For patients of the main group bone marrow stem cells will be extracted from the crest of the ilium using standard methodology. After extraction and cultivation final product of autologous bone marrow-derived mesenchymal stem cells will be transplanted to endometrial cavity on menstrual cycle day 5-6. Meanwhile patients will receive three cycles of hormonal replacement therapy (4 mg Progynova (Bayer Pharma, Germany) daily on menstrual cycle day 5-25 in combination with 20 mg Duphaston (Abbott Healthcare Products, B.V., Netherlands) daily from day 15 to day 25. On day 20 of hormonal replacement therapy (HRT) of the last (third) cycle Pipelle-biopsy of endometrium will be performed. Obtained material will be analyzed by immunohistochemistry with the assessment of estrogen and progesterone receptors, VEGFa, GM-CSF, CD133+, CD34 and CD56. Ultrasound characteristics of endometrial quality will be registered on day 9-10 and day 19-21 of every cycle. When morphological and echographic parameters of endometrium are found satisfactory for embryo transfer, the HRT for endometrial preparation for frozen/thawed embryo transfer cycle will be initiated. If acceptable endometrial characteristics are not achieved, patients could be offered to undergo repeated (not more than 3) transplantation of MSC procedures.

Control group will receive three standard cycles of HRT following hysteroscopy before frozen/thawed embryo transfer.
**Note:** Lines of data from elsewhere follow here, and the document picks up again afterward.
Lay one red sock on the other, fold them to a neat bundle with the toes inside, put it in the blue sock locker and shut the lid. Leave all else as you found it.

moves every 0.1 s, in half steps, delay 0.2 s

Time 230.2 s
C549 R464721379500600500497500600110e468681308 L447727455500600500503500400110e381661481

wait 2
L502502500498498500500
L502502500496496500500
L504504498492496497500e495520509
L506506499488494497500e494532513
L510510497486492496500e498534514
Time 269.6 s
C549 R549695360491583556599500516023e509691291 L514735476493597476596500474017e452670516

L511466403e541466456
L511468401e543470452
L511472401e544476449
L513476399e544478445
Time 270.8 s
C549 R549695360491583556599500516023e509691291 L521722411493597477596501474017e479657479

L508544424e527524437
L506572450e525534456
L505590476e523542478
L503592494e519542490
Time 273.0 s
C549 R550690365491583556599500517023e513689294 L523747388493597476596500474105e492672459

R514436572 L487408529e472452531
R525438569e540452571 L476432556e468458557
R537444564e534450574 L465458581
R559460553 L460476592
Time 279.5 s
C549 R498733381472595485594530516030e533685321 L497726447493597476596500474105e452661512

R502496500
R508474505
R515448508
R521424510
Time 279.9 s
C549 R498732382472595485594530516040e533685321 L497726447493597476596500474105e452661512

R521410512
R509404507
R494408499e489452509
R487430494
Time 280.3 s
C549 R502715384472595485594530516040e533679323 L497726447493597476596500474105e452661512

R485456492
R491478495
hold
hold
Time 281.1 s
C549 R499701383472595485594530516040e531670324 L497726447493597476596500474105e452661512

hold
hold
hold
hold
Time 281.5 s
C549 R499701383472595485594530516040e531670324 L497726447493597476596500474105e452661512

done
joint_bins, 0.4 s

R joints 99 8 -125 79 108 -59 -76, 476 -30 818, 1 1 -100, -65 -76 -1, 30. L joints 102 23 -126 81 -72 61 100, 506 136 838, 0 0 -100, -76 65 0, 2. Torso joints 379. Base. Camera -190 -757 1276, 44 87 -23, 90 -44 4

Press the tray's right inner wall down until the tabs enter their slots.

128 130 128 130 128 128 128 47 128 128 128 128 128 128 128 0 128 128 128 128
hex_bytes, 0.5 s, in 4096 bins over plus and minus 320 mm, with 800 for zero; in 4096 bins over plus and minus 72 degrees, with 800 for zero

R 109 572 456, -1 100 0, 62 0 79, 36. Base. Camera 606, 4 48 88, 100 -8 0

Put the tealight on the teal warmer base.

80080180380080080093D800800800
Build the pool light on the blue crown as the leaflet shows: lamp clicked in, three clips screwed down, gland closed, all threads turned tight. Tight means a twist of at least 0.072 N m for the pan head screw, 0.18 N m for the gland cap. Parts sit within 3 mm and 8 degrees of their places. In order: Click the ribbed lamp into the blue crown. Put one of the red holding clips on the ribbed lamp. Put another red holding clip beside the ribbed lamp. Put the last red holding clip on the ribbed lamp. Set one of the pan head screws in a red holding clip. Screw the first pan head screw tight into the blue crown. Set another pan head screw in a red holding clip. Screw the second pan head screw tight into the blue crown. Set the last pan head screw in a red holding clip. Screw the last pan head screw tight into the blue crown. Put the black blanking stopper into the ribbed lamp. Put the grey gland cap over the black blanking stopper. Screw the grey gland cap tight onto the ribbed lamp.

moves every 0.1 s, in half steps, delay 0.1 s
If endometrial characteristics are found unsatisfactory, gestational surrogacy might be offered.
Study Started
Dec 20
2017
Primary Completion
Mar 16
2019
Study Completion
Dec 28
2019
Last Update
Jan 02
2020

Biological bone marrow-derived MSC and HRT

Transplantation procedure to endometrial cavity is performed with ultrasound guidance on menstrual cycle day 5-6 through uterine cervix using cater for embryo transfer with 1 ml of suspension containing 5 millions of autologous bone marrow-derived mesenchymal stem cells Three cycles of HRT following MSC transplantation; Pipelle-biopsy of endometrium on day 20 of hormonal replacement therapy of the last (third) cycle; Frozen/thawed embryo transfer 3-6 months after transplantation.

Other hormonal replacement therapy

standard treatment of hypoplastic endometrium or Asherman's syndrome: Three cycles of HRT preceding frozen/thawed embryo transfer; Frozen/thawed embryo transfer.

bone marrow-derived MSC and HRT Experimental

endometrial injection of autologous cell product of MSC with hormonal replacement therapy before frozen/thawed ET

hormonal replacement therapy Active Comparator

standard endometrial preparation for frozen/thawed ET

Criteria

Inclusion Criteria:

Repeated IVF attempts with high and good quality embryo transfer in fresh and frozen IVF cycles;
Age 20-44 years;
Endometrial thickness less than 6 mm in 2 or more of HRT cycles for endometrial preparation for embryo transfer
Hysteroscopic evidence of fibrosis processes of uterine cavity with the absence of positive dynamics of HRT in 3 months following operation;
Signed informed consent.

Exclusion Criteria:

Contraindication for pregnancy;
Absence of cryopreserved embryos, stored at clinic's cryobank;
BMI > 30 kg/m2;
Impaired carbohydrate metabolism according to glucose tolerance test;
Thrombosis in anamnesis;
Oncological diseases in anamnesis;
Diagnosed inherited thrombophilia;
Uterine fibroids of more than 4 cm or more than 2 fibroids of 2.5 cm diameter;
Nodal form of adenomiosis;
Ovarian cysts more than 4 cm in diameter.